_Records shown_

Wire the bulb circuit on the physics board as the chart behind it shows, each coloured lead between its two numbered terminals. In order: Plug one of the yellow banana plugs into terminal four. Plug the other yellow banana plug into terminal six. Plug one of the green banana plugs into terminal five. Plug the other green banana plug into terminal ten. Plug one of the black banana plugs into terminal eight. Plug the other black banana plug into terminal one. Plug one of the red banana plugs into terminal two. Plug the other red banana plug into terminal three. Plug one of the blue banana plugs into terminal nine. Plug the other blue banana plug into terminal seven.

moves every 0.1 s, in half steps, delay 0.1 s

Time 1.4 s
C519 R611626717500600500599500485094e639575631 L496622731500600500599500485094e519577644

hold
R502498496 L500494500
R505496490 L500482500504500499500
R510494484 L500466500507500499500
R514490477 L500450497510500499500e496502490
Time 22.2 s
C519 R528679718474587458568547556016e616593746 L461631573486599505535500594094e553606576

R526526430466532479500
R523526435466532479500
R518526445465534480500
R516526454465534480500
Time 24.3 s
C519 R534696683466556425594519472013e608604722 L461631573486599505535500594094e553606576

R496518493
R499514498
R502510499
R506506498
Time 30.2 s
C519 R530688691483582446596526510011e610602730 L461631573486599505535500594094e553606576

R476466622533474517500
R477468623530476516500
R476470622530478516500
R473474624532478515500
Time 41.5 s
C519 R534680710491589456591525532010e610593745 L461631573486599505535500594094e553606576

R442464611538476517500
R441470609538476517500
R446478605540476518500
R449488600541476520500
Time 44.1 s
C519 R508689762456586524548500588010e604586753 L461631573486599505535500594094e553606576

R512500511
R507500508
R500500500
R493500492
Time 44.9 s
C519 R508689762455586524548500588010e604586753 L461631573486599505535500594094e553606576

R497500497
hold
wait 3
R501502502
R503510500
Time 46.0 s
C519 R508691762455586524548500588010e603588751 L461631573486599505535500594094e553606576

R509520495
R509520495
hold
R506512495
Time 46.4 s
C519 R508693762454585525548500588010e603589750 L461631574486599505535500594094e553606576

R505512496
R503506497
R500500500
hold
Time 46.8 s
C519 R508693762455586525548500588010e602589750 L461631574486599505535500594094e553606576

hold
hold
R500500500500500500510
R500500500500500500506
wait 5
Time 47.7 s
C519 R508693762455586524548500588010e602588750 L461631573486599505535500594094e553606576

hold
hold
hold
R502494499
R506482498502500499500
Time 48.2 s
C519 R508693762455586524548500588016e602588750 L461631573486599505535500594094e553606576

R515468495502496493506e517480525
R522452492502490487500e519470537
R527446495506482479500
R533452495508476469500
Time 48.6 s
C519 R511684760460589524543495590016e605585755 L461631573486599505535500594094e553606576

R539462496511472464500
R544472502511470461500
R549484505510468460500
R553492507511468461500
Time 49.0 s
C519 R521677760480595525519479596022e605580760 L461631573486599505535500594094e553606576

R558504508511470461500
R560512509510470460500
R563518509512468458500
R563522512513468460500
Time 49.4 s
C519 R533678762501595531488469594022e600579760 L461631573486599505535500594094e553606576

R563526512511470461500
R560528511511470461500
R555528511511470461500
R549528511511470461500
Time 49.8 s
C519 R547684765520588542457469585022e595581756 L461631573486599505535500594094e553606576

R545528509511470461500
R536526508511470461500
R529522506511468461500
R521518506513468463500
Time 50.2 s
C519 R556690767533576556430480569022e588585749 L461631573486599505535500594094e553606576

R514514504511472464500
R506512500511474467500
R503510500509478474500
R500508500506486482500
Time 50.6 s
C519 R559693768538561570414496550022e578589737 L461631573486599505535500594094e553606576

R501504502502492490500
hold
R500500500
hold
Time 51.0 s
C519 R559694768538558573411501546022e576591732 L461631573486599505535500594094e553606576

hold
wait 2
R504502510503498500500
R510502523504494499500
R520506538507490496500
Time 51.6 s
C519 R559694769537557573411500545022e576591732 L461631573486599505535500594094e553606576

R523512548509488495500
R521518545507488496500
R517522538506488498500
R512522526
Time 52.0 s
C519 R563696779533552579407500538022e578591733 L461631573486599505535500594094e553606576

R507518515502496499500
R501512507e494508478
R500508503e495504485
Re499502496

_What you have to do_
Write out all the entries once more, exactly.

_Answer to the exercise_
Wire the bulb circuit on the physics board as the chart behind it shows, each coloured lead between its two numbered terminals. In order: Plug one of the yellow banana plugs into terminal four. Plug the other yellow banana plug into terminal six. Plug one of the green banana plugs into terminal five. Plug the other green banana plug into terminal ten. Plug one of the black banana plugs into terminal eight. Plug the other black banana plug into terminal one. Plug one of the red banana plugs into terminal two. Plug the other red banana plug into terminal three. Plug one of the blue banana plugs into terminal nine. Plug the other blue banana plug into terminal seven.

moves every 0.1 s, in half steps, delay 0.1 s

Time 1.4 s
C519 R611626717500600500599500485094e639575631 L496622731500600500599500485094e519577644

hold
R502498496 L500494500
R505496490 L500482500504500499500
R510494484 L500466500507500499500
R514490477 L500450497510500499500e496502490
Time 22.2 s
C519 R528679718474587458568547556016e616593746 L461631573486599505535500594094e553606576

R526526430466532479500
R523526435466532479500
R518526445465534480500
R516526454465534480500
Time 24.3 s
C519 R534696683466556425594519472013e608604722 L461631573486599505535500594094e553606576

R496518493
R499514498
R502510499
R506506498
Time 30.2 s
C519 R530688691483582446596526510011e610602730 L461631573486599505535500594094e553606576

R476466622533474517500
R477468623530476516500
R476470622530478516500
R473474624532478515500
Time 41.5 s
C519 R534680710491589456591525532010e610593745 L461631573486599505535500594094e553606576

R442464611538476517500
R441470609538476517500
R446478605540476518500
R449488600541476520500
Time 44.1 s
C519 R508689762456586524548500588010e604586753 L461631573486599505535500594094e553606576

R512500511
R507500508
R500500500
R493500492
Time 44.9 s
C519 R508689762455586524548500588010e604586753 L461631573486599505535500594094e553606576

R497500497
hold
wait 3
R501502502
R503510500
Time 46.0 s
C519 R508691762455586524548500588010e603588751 L461631573486599505535500594094e553606576

R509520495
R509520495
hold
R506512495
Time 46.4 s
C519 R508693762454585525548500588010e603589750 L461631574486599505535500594094e553606576

R505512496
R503506497
R500500500
hold
Time 46.8 s
C519 R508693762455586525548500588010e602589750 L461631574486599505535500594094e553606576

hold
hold
R500500500500500500510
R500500500500500500506
wait 5
Time 47.7 s
C519 R508693762455586524548500588010e602588750 L461631573486599505535500594094e553606576

hold
hold
hold
R502494499
R506482498502500499500
Time 48.2 s
C519 R508693762455586524548500588016e602588750 L461631573486599505535500594094e553606576

R515468495502496493506e517480525
R522452492502490487500e519470537
R527446495506482479500
R533452495508476469500
Time 48.6 s
C519 R511684760460589524543495590016e605585755 L461631573486599505535500594094e553606576

R539462496511472464500
R544472502511470461500
R549484505510468460500
R553492507511468461500
Time 49.0 s
C519 R521677760480595525519479596022e605580760 L461631573486599505535500594094e553606576

R558504508511470461500
R560512509510470460500
R563518509512468458500
R563522512513468460500
Time 49.4 s
C519 R533678762501595531488469594022e600579760 L461631573486599505535500594094e553606576

R563526512511470461500
R560528511511470461500
R555528511511470461500
R549528511511470461500
Time 49.8 s
C519 R547684765520588542457469585022e595581756 L461631573486599505535500594094e553606576

R545528509511470461500
R536526508511470461500
R529522506511468461500
R521518506513468463500
Time 50.2 s
C519 R556690767533576556430480569022e588585749 L461631573486599505535500594094e553606576

R514514504511472464500
R506512500511474467500
R503510500509478474500
R500508500506486482500
Time 50.6 s
C519 R559693768538561570414496550022e578589737 L461631573486599505535500594094e553606576

R501504502502492490500
hold
R500500500
hold
Time 51.0 s
C519 R559694768538558573411501546022e576591732 L461631573486599505535500594094e553606576

hold
wait 2
R504502510503498500500
R510502523504494499500
R520506538507490496500
Time 51.6 s
C519 R559694769537557573411500545022e576591732 L461631573486599505535500594094e553606576

R523512548509488495500
R521518545507488496500
R517522538506488498500
R512522526
Time 52.0 s
C519 R563696779533552579407500538022e578591733 L461631573486599505535500594094e553606576

R507518515502496499500
R501512507e494508478
R500508503e495504485
Re499502496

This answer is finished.